There is no timetable for him to return to the lineup.

Untapped potential

Although Carolina's record, 9-8-1, is pretty ordinary, Jordan Staal believes the Hurricanes have the potential to be a force this season.

"I think we have a lot of potential," he said. "We have a different style [than the Penguins], but some very mobile [defensemen] who really know how to play in both ends of the rink.

"And we have a lot of quick forwards who know how to crash the net and get those big goals.

"I can really see the potential on our team, that we can do a lot of damage in this league.
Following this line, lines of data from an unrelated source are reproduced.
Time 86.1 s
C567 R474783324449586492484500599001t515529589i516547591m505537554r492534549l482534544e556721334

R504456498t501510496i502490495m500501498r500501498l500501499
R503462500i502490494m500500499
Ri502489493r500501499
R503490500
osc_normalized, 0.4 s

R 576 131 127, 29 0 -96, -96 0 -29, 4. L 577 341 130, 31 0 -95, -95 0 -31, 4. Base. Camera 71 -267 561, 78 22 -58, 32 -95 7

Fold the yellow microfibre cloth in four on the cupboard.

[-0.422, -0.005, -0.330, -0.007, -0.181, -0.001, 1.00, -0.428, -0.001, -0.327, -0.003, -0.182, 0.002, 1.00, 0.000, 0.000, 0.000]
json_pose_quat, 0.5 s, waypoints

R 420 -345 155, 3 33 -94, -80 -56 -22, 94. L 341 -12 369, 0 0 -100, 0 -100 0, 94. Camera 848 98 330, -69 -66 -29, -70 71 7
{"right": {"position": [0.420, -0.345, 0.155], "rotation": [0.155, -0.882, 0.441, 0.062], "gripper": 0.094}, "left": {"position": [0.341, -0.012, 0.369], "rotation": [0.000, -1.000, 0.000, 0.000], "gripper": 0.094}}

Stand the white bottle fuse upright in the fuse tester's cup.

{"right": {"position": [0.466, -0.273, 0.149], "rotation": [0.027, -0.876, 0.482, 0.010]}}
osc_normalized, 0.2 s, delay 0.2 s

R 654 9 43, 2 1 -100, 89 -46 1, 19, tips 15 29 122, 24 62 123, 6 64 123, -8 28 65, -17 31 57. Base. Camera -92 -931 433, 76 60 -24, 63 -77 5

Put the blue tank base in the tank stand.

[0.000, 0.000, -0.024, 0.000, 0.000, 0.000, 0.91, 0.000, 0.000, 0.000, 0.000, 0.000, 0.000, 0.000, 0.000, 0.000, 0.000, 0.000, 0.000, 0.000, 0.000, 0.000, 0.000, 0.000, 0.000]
With Eric [Staal] leading the way and a lot of the players around him, we could do a lot of good things."

Winning on the drop

Sidney Crosby is the Penguins' go-to guy on faceoffs -- he has handled 476, 185 more than any teammate -- and has done pretty well, going 270-206 for a success rate of 56.7 percent.

Still, he hasn't been good enough to be the team's best.

Aside from left winger Chris Kunitz, who has won three of the four draws he has handled, the Penguins' top faceoff man, percentage-wise, is fourth-line center Joe Vitale. He is 96-49, a success rate of 66.2 percent.


Jordan and Eric Staal have gotten a point in the same game 11 times this season. ... Carolina's penalty-killing is 17 for 18 in its past five games. ... The Penguins have a power-play goal in 12 consecutive games, five shy of the team record set Jan. 22-Feb. 27, 1986.